Marilyn la Dingue est le premier opus de la geste Isaac Sidel (composée de six tomes). J'avoue que je n'ai jamais su comment prendre cette œuvre. Main gauche ? Main droite ? Nan, j'déconne !
Plus sérieusement, je n'ai jamais su si je devais considérer Marilyn la Dingue (et les épisodes suivants) comme un polar, qu'il soit traditionnel ou contemporain. Charyn s'éloigne, se rapproche, de l'un et de l'autre, ne prenant que ce qui l'intéresse ou lui semble pertinent pour son écriture.
Je m'explique : le polar est un genre précis et codé. Il ne peut avoir d'autre cadre que celui d'une ville. C'est un genre urbain par définition. Et l'intrigue n'est que prétexte à enquêter sur "l'assassinat" de la ville. Le polar a évolué et l'image de la ville avec. D'un rejet de l'urbain, nous sommes passés peu à peu, avec le polar contemporain, à son acceptation totale. Par conséquent, à la fin du genre*.
Chez Charyn, bien que l'action se situe à New York, la thématique traditionnelle de la ville à révéler est absente. Il n'y a plus de secret urbain, il n'y a plus que la ville. Par ailleurs, auteur et ville forment souvent un couple (Chandler et Los Angeles, Hammet et San Francisco, Malet et Paris...). Or, Charyn se désolidarise littéralement de New York : elle n'est jamais perçue qu'à travers ses personnages.
Dans le polar traditionnel, l'intrigue policière est essentielle, car prétexte à enquêter sur l'assassinat de la ville. Elle est, chez Charyn, reléguée au second plan. En effet, il désamorce l'action, ôte tout suspense à l'intrigue policière, qui finit par s'éliminer d'elle-même, en révélant l'identité des trois membres du "Gang des sucettes" à la page 102 (sur 247, collection Folio).
Charyn s'éloigne donc, thématiquement et techniquement, du polar traditionnel. Polar contemporain, alors ? Non plus. Car il fait fi de ce qui le caractérise : une écriture sèche, nerveuse, neutre. La sienne est alambiquée, voire baroque. De plus, la geste Isaac Sidel est indissociable de son auteur. Il accompagne le lecteur jusqu'à la dernière ligne, comme s'il ne pouvait se détacher de ses personnages.

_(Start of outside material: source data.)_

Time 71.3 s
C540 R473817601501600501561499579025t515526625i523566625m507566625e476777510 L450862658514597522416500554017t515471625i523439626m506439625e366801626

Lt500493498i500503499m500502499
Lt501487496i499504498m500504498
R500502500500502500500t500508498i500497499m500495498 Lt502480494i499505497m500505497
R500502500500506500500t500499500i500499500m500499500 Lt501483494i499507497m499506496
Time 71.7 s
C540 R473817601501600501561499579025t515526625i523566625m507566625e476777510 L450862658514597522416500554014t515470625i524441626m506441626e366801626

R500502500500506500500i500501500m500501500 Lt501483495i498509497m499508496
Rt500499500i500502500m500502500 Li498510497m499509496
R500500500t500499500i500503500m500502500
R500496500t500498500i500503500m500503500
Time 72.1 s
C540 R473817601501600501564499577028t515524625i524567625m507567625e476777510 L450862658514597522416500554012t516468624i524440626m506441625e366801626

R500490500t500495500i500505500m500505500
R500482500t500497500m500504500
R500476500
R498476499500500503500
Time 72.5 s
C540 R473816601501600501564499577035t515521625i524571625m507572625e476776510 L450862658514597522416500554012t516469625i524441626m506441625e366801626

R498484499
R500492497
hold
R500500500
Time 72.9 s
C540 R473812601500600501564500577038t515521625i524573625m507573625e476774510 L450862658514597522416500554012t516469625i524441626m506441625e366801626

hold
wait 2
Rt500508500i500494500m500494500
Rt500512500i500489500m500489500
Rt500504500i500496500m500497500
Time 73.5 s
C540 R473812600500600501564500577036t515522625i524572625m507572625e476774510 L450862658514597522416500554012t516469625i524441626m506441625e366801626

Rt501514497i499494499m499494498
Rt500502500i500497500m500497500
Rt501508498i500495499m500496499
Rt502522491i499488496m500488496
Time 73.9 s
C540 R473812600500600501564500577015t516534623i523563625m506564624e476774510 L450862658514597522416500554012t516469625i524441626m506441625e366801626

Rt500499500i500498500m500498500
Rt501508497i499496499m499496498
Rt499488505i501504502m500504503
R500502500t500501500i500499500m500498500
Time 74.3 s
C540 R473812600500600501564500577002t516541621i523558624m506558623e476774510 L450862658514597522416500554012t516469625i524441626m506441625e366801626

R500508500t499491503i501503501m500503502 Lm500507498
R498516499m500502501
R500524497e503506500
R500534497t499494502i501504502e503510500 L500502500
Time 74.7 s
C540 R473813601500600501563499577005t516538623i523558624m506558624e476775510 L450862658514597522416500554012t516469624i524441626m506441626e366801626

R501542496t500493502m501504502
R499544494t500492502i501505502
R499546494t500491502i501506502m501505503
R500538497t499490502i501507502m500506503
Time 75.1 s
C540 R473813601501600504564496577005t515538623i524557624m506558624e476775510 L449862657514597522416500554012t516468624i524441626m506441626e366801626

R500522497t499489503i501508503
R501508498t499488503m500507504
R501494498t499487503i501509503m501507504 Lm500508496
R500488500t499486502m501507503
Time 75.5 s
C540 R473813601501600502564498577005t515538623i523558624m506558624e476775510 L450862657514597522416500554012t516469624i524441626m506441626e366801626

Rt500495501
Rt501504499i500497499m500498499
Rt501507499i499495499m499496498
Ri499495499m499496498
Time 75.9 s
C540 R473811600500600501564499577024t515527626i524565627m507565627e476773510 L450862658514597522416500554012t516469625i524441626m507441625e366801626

Le narrateur devient porte-parole.
Charyn construit, assemble, emprunte, jusqu'à faire un livre particulier, qui ne fait pas référence à des œuvres antérieures. Il dépasse les structures et limites du genre, plus qu'il ne s'y noie, comme il le prétend.
Voilà, je me suis sentie perdue avec lui, tout comme Gallimard : la geste a été publiée alternativement dans la collection Série Noire, puis Folio.
Charyn a toujours considéré Pennac comme son alter ego français, et réciproquement. Sauf que Pennac, j'en suis revenue aussi.
* Pour en savoir plus sur le polar, je vous recommande l'excellent Polarville de Jean-Noël Blanc, même s'il commence à dater un peu.